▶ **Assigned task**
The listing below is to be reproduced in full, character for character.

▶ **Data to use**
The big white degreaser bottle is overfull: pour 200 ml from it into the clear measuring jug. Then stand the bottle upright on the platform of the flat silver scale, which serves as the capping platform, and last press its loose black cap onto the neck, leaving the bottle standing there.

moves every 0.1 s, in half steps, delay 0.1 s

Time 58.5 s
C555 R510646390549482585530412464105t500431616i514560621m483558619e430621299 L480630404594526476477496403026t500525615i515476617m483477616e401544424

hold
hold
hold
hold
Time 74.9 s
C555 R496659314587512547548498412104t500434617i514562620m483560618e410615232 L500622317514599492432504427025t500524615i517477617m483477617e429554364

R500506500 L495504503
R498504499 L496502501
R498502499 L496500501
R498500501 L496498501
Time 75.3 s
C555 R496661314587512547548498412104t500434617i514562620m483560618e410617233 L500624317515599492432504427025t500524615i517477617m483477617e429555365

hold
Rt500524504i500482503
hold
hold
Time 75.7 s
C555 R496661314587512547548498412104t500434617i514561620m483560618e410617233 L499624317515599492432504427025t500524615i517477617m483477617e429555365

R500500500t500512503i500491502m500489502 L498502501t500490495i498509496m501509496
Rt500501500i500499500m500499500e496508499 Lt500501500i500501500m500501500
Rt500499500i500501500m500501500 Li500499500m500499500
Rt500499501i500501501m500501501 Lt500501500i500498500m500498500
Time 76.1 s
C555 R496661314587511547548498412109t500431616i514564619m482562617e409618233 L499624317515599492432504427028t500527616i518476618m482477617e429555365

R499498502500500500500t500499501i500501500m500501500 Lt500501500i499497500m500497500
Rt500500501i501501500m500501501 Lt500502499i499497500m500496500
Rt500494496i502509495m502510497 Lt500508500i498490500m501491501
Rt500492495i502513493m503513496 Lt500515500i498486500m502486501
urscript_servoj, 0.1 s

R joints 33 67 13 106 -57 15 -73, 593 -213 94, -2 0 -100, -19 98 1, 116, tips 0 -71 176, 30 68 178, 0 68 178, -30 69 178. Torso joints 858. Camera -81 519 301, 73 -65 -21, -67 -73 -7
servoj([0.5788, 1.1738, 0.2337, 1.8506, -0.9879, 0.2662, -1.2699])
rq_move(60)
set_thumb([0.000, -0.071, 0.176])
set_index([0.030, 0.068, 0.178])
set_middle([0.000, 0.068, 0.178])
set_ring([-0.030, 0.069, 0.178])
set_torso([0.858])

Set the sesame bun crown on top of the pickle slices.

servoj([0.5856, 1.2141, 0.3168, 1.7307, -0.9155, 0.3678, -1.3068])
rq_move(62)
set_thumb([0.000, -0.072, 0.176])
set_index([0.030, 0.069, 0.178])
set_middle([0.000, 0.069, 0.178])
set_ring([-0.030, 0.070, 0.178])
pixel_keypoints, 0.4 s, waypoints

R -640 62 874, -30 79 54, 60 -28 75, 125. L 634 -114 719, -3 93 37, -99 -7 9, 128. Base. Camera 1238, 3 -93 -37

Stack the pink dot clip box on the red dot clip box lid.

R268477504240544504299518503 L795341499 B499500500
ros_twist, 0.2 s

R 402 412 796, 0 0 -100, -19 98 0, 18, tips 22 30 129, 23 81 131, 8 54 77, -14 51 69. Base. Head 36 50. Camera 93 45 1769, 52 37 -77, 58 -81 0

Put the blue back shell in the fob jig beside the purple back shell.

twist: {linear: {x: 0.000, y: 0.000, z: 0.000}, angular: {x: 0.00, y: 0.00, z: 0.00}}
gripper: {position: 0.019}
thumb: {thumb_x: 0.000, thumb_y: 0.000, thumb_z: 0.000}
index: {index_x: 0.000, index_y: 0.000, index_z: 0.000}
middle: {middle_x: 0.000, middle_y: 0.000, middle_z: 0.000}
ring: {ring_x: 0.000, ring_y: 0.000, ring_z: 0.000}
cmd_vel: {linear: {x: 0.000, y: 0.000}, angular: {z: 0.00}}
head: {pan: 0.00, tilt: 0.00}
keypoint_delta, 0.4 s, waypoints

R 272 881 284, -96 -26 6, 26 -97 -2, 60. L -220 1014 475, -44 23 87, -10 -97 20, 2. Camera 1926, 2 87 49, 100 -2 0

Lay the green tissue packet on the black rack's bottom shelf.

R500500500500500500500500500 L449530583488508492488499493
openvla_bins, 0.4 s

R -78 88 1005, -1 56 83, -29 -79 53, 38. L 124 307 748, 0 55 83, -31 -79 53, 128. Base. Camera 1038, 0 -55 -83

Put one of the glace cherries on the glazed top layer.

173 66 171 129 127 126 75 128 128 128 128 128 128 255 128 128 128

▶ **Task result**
The big white degreaser bottle is overfull: pour 200 ml from it into the clear measuring jug. Then stand the bottle upright on the platform of the flat silver scale, which serves as the capping platform, and last press its loose black cap onto the neck, leaving the bottle standing there.

moves every 0.1 s, in half steps, delay 0.1 s

Time 58.5 s
C555 R510646390549482585530412464105t500431616i514560621m483558619e430621299 L480630404594526476477496403026t500525615i515476617m483477616e401544424

hold
hold
hold
hold
Time 74.9 s
C555 R496659314587512547548498412104t500434617i514562620m483560618e410615232 L500622317514599492432504427025t500524615i517477617m483477617e429554364

R500506500 L495504503
R498504499 L496502501
R498502499 L496500501
R498500501 L496498501
Time 75.3 s
C555 R496661314587512547548498412104t500434617i514562620m483560618e410617233 L500624317515599492432504427025t500524615i517477617m483477617e429555365

hold
Rt500524504i500482503
hold
hold
Time 75.7 s
C555 R496661314587512547548498412104t500434617i514561620m483560618e410617233 L499624317515599492432504427025t500524615i517477617m483477617e429555365

R500500500t500512503i500491502m500489502 L498502501t500490495i498509496m501509496
Rt500501500i500499500m500499500e496508499 Lt500501500i500501500m500501500
Rt500499500i500501500m500501500 Li500499500m500499500
Rt500499501i500501501m500501501 Lt500501500i500498500m500498500
Time 76.1 s
C555 R496661314587511547548498412109t500431616i514564619m482562617e409618233 L499624317515599492432504427028t500527616i518476618m482477617e429555365

R499498502500500500500t500499501i500501500m500501500 Lt500501500i499497500m500497500
Rt500500501i501501500m500501501 Lt500502499i499497500m500496500
Rt500494496i502509495m502510497 Lt500508500i498490500m501491501
Rt500492495i502513493m503513496 Lt500515500i498486500m502486501
urscript_servoj, 0.1 s

R joints 33 67 13 106 -57 15 -73, 593 -213 94, -2 0 -100, -19 98 1, 116, tips 0 -71 176, 30 68 178, 0 68 178, -30 69 178. Torso joints 858. Camera -81 519 301, 73 -65 -21, -67 -73 -7
servoj([0.5788, 1.1738, 0.2337, 1.8506, -0.9879, 0.2662, -1.2699])
rq_move(60)
set_thumb([0.000, -0.071, 0.176])
set_index([0.030, 0.068, 0.178])
set_middle([0.000, 0.068, 0.178])
set_ring([-0.030, 0.069, 0.178])
set_torso([0.858])

Set the sesame bun crown on top of the pickle slices.

servoj([0.5856, 1.2141, 0.3168, 1.7307, -0.9155, 0.3678, -1.3068])
rq_move(62)
set_thumb([0.000, -0.072, 0.176])
set_index([0.030, 0.069, 0.178])
set_middle([0.000, 0.069, 0.178])
set_ring([-0.030, 0.070, 0.178])
pixel_keypoints, 0.4 s, waypoints

R -640 62 874, -30 79 54, 60 -28 75, 125. L 634 -114 719, -3 93 37, -99 -7 9, 128. Base. Camera 1238, 3 -93 -37

Stack the pink dot clip box on the red dot clip box lid.

R268477504240544504299518503 L795341499 B499500500
ros_twist, 0.2 s

R 402 412 796, 0 0 -100, -19 98 0, 18, tips 22 30 129, 23 81 131, 8 54 77, -14 51 69. Base. Head 36 50. Camera 93 45 1769, 52 37 -77, 58 -81 0

Put the blue back shell in the fob jig beside the purple back shell.

twist: {linear: {x: 0.000, y: 0.000, z: 0.000}, angular: {x: 0.00, y: 0.00, z: 0.00}}
gripper: {position: 0.019}
thumb: {thumb_x: 0.000, thumb_y: 0.000, thumb_z: 0.000}
index: {index_x: 0.000, index_y: 0.000, index_z: 0.000}
middle: {middle_x: 0.000, middle_y: 0.000, middle_z: 0.000}
ring: {ring_x: 0.000, ring_y: 0.000, ring_z: 0.000}
cmd_vel: {linear: {x: 0.000, y: 0.000}, angular: {z: 0.00}}
head: {pan: 0.00, tilt: 0.00}
keypoint_delta, 0.4 s, waypoints

R 272 881 284, -96 -26 6, 26 -97 -2, 60. L -220 1014 475, -44 23 87, -10 -97 20, 2. Camera 1926, 2 87 49, 100 -2 0

Lay the green tissue packet on the black rack's bottom shelf.

R500500500500500500500500500 L449530583488508492488499493
openvla_bins, 0.4 s

R -78 88 1005, -1 56 83, -29 -79 53, 38. L 124 307 748, 0 55 83, -31 -79 53, 128. Base. Camera 1038, 0 -55 -83

Put one of the glace cherries on the glazed top layer.

173 66 171 129 127 126 75 128 128 128 128 128 128 255 128 128 128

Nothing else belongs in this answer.